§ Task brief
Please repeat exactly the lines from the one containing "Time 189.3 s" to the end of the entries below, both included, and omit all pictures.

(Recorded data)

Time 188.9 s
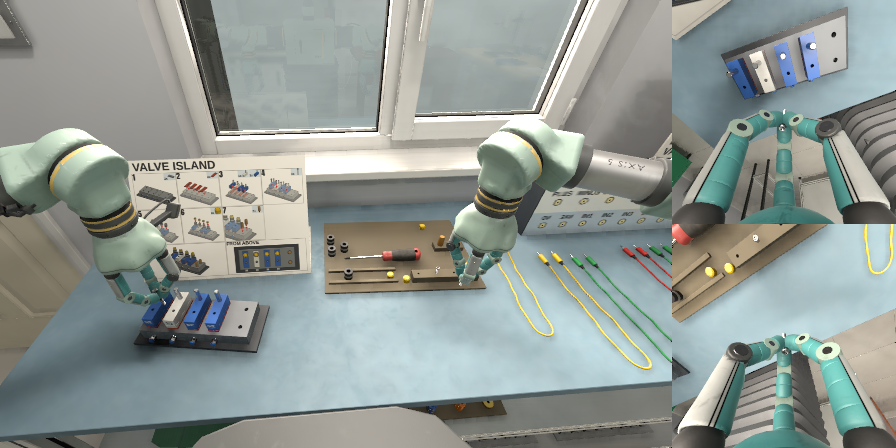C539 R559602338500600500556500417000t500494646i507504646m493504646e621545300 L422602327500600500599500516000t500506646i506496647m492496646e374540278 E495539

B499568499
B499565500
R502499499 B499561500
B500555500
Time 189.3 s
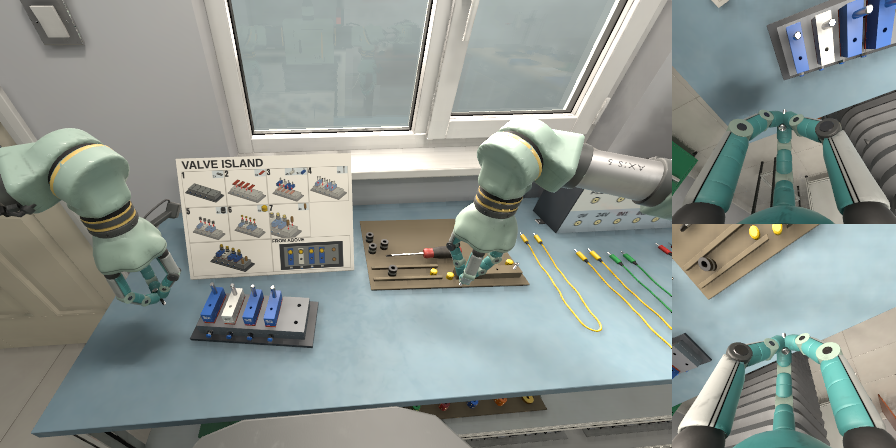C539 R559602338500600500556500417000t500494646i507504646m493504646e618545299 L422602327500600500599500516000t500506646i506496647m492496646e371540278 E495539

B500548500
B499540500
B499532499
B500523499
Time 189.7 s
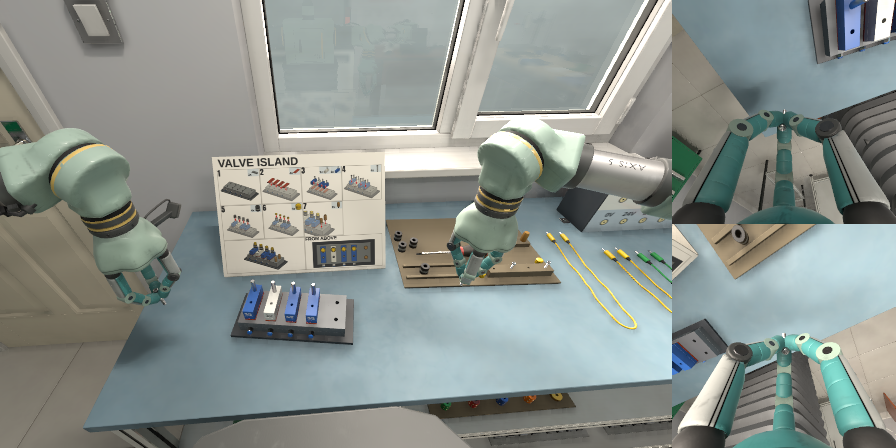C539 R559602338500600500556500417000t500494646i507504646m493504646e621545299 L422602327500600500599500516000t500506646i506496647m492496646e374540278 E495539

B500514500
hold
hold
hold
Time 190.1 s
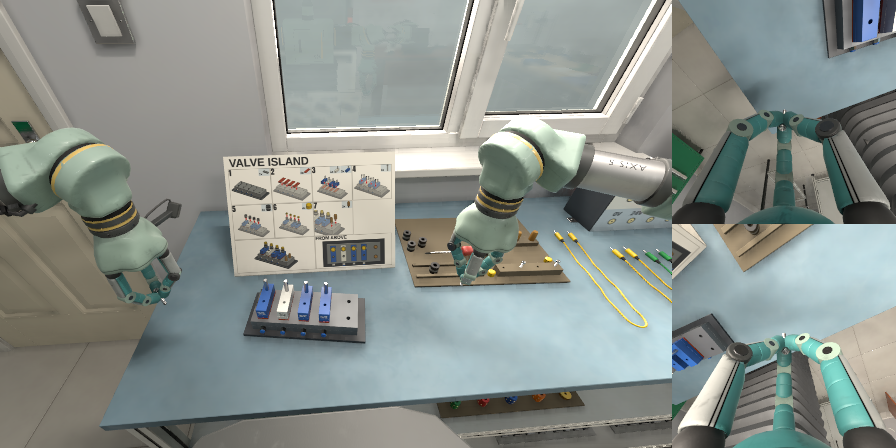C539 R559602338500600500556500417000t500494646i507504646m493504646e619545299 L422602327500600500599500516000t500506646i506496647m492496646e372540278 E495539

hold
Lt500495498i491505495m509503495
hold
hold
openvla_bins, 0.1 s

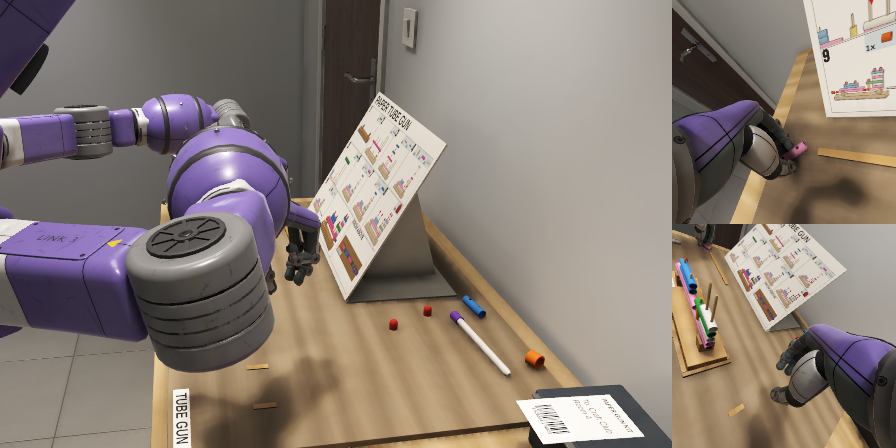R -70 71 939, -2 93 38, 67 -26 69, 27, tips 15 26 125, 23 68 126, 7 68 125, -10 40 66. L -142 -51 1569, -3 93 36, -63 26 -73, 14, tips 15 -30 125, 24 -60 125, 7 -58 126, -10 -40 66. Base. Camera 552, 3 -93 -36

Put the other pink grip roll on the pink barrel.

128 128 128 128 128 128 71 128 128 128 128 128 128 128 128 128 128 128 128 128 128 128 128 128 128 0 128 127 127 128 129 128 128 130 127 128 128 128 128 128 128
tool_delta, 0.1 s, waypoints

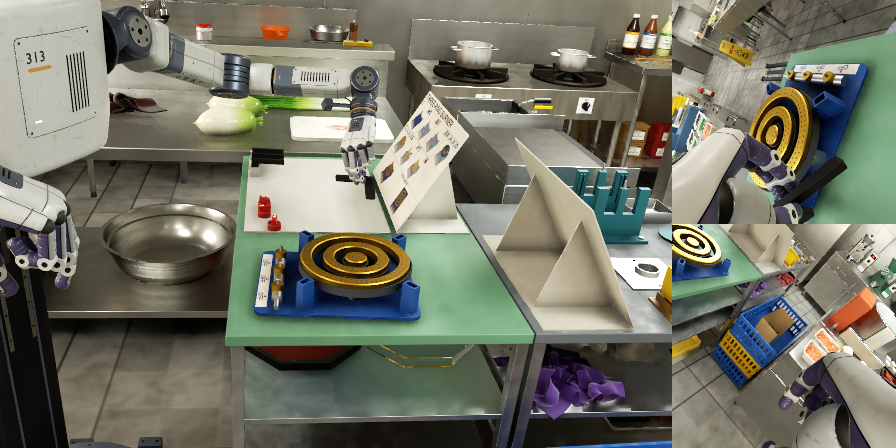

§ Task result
Time 189.3 s
C539 R559602338500600500556500417000t500494646i507504646m493504646e618545299 L422602327500600500599500516000t500506646i506496647m492496646e371540278 E495539

B500548500
B499540500
B499532499
B500523499
Time 189.7 s
C539 R559602338500600500556500417000t500494646i507504646m493504646e621545299 L422602327500600500599500516000t500506646i506496647m492496646e374540278 E495539

B500514500
hold
hold
hold
Time 190.1 s
C539 R559602338500600500556500417000t500494646i507504646m493504646e619545299 L422602327500600500599500516000t500506646i506496647m492496646e372540278 E495539

hold
Lt500495498i491505495m509503495
hold
hold
openvla_bins, 0.1 s

R -70 71 939, -2 93 38, 67 -26 69, 27, tips 15 26 125, 23 68 126, 7 68 125, -10 40 66. L -142 -51 1569, -3 93 36, -63 26 -73, 14, tips 15 -30 125, 24 -60 125, 7 -58 126, -10 -40 66. Base. Camera 552, 3 -93 -36

Put the other pink grip roll on the pink barrel.

128 128 128 128 128 128 71 128 128 128 128 128 128 128 128 128 128 128 128 128 128 128 128 128 128 0 128 127 127 128 129 128 128 130 127 128 128 128 128 128 128
tool_delta, 0.1 s, waypoints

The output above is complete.